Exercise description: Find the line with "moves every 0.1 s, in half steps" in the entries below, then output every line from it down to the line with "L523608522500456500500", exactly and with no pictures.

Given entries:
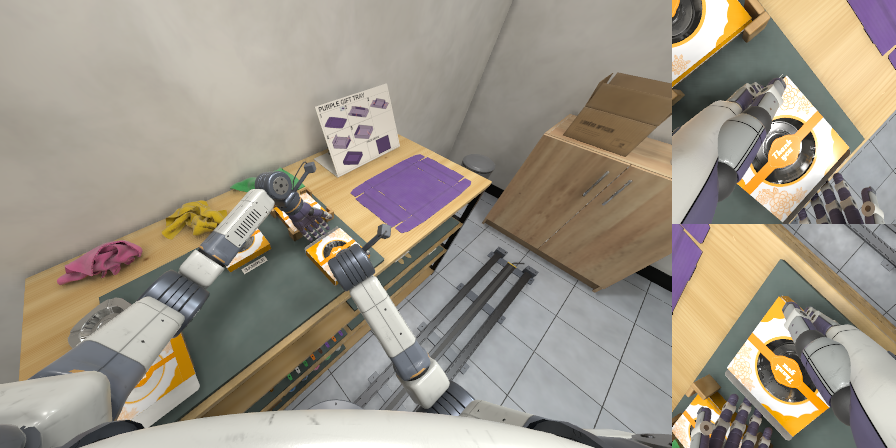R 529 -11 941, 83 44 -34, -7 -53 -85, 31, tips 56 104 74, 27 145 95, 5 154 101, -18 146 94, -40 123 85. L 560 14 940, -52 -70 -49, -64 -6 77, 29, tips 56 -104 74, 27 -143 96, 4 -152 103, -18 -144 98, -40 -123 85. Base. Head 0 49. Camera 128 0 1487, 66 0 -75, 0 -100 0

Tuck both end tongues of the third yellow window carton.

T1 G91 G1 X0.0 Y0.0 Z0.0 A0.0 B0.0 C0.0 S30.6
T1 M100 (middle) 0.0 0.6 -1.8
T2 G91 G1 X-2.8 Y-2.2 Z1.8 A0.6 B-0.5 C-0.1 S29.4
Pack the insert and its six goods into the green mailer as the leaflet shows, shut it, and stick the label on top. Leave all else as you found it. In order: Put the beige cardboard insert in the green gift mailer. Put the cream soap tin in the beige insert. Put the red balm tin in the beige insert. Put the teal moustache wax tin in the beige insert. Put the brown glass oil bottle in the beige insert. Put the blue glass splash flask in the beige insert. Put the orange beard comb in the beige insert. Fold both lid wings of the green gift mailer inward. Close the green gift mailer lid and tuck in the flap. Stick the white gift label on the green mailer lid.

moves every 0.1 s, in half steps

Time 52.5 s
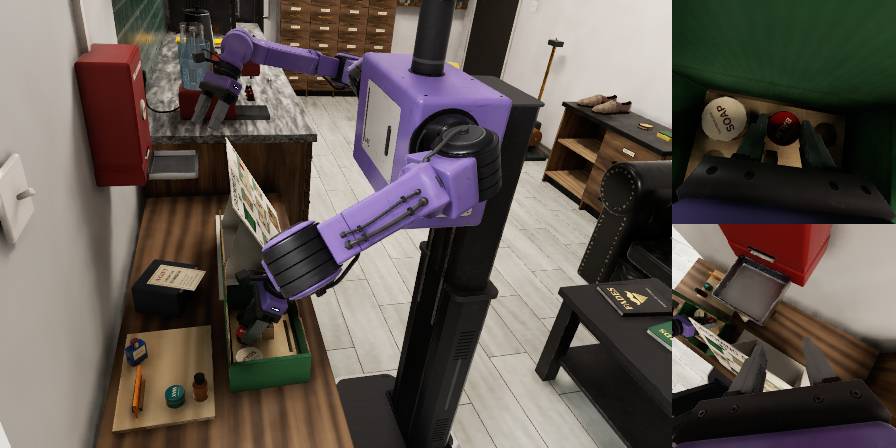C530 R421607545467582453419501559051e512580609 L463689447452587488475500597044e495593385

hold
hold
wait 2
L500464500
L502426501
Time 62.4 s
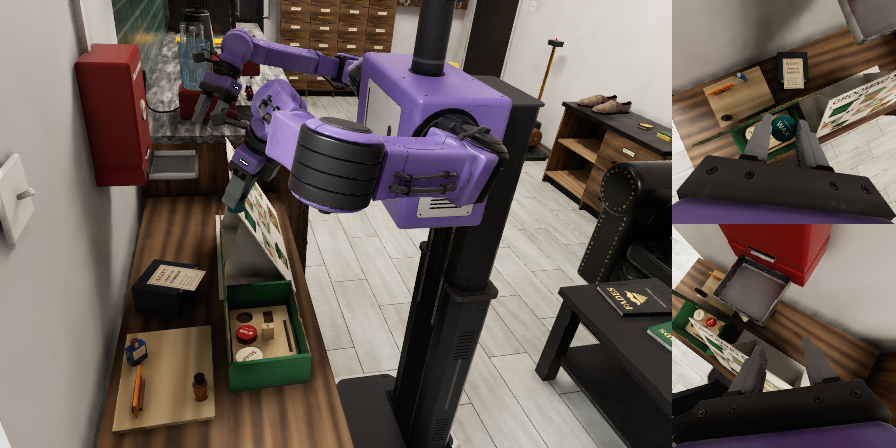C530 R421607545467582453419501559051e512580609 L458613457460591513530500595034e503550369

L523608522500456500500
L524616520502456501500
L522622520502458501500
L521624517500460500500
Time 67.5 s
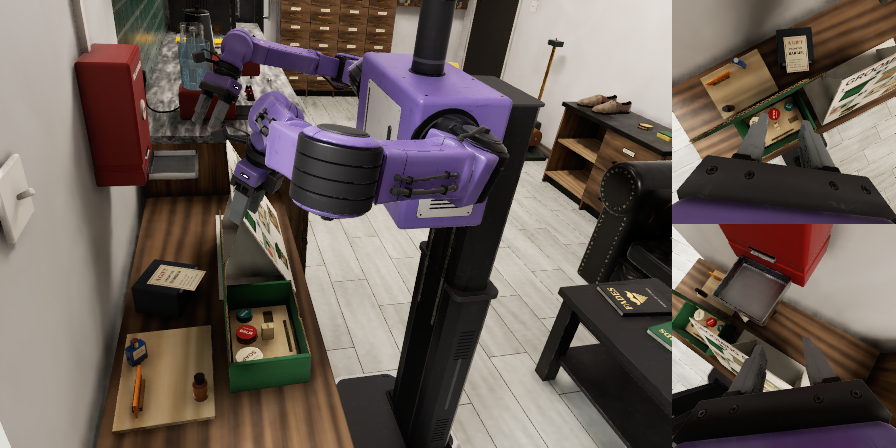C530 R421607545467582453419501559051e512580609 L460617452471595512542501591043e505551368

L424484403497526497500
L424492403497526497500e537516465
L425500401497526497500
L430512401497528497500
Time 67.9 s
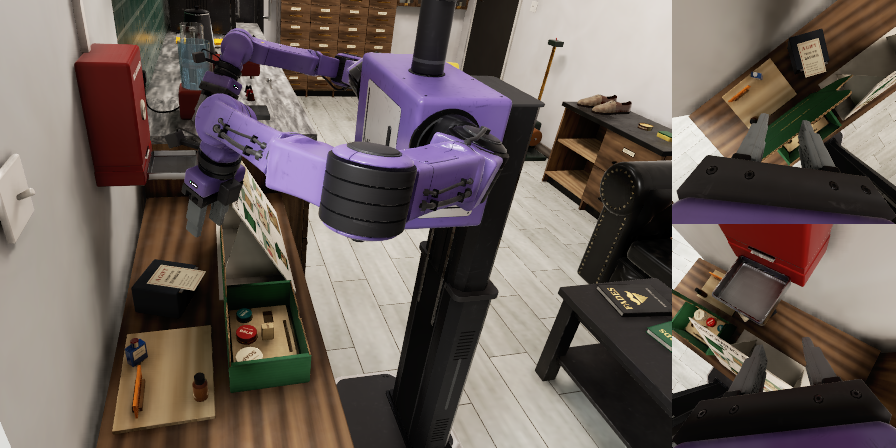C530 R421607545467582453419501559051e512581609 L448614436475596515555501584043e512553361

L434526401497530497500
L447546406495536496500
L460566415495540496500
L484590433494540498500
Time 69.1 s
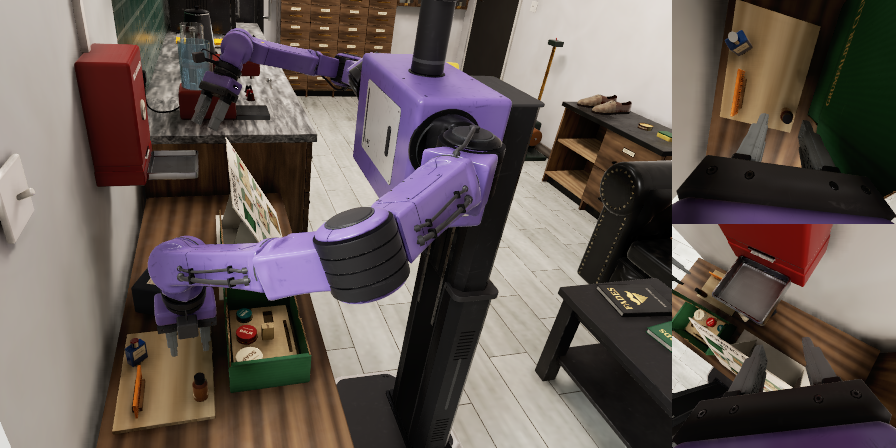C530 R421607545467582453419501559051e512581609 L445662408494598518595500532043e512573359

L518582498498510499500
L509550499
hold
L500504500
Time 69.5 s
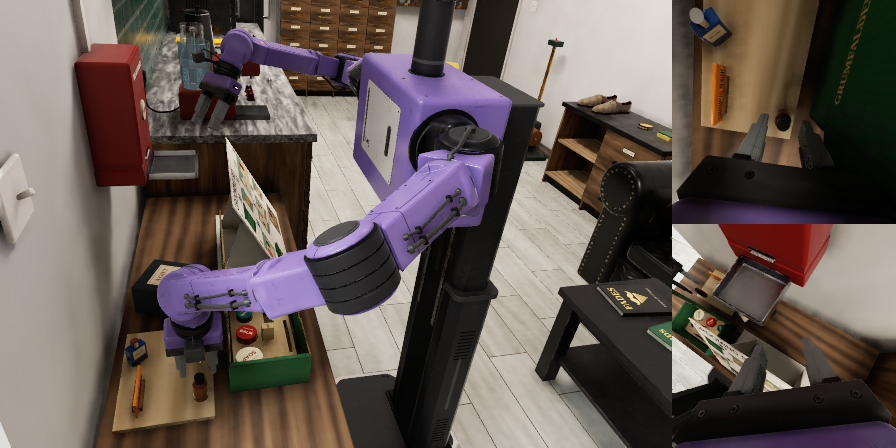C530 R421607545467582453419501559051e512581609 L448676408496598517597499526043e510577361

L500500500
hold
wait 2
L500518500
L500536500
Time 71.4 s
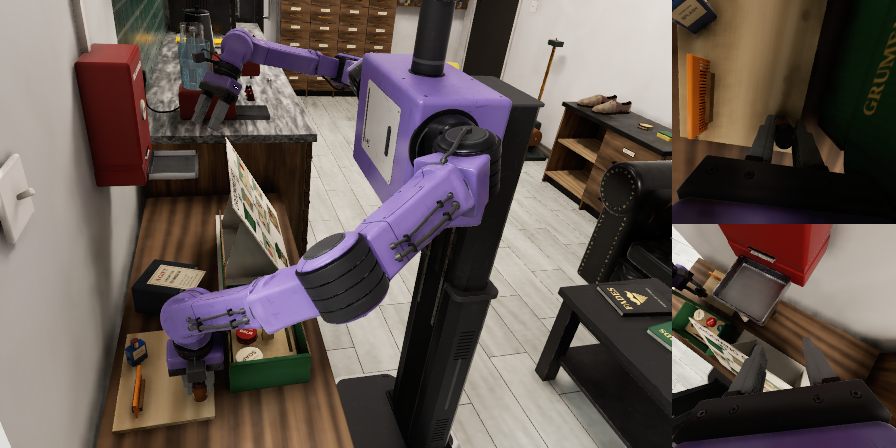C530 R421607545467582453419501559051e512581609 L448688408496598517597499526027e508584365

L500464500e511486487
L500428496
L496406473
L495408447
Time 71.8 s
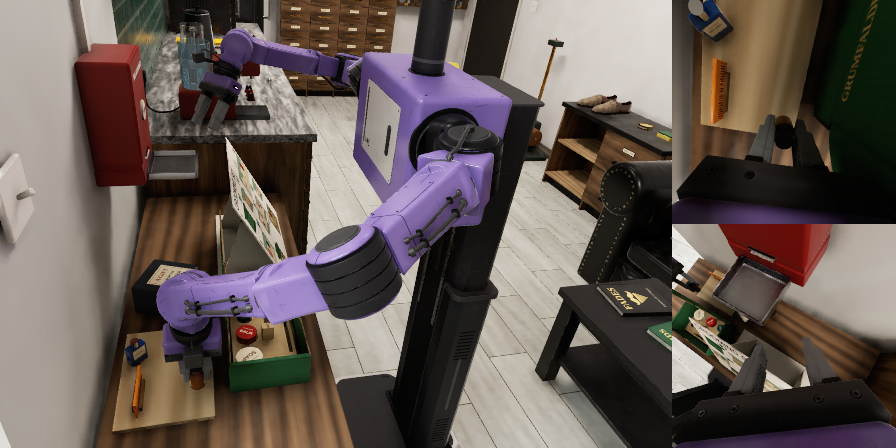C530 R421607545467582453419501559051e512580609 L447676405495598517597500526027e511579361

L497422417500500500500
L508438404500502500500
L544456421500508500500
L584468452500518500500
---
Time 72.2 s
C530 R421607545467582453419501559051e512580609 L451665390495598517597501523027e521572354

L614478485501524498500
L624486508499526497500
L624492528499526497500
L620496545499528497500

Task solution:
moves every 0.1 s, in half steps

Time 52.5 s
C530 R421607545467582453419501559051e512580609 L463689447452587488475500597044e495593385

hold
hold
wait 2
L500464500
L502426501
Time 62.4 s
C530 R421607545467582453419501559051e512580609 L458613457460591513530500595034e503550369

L523608522500456500500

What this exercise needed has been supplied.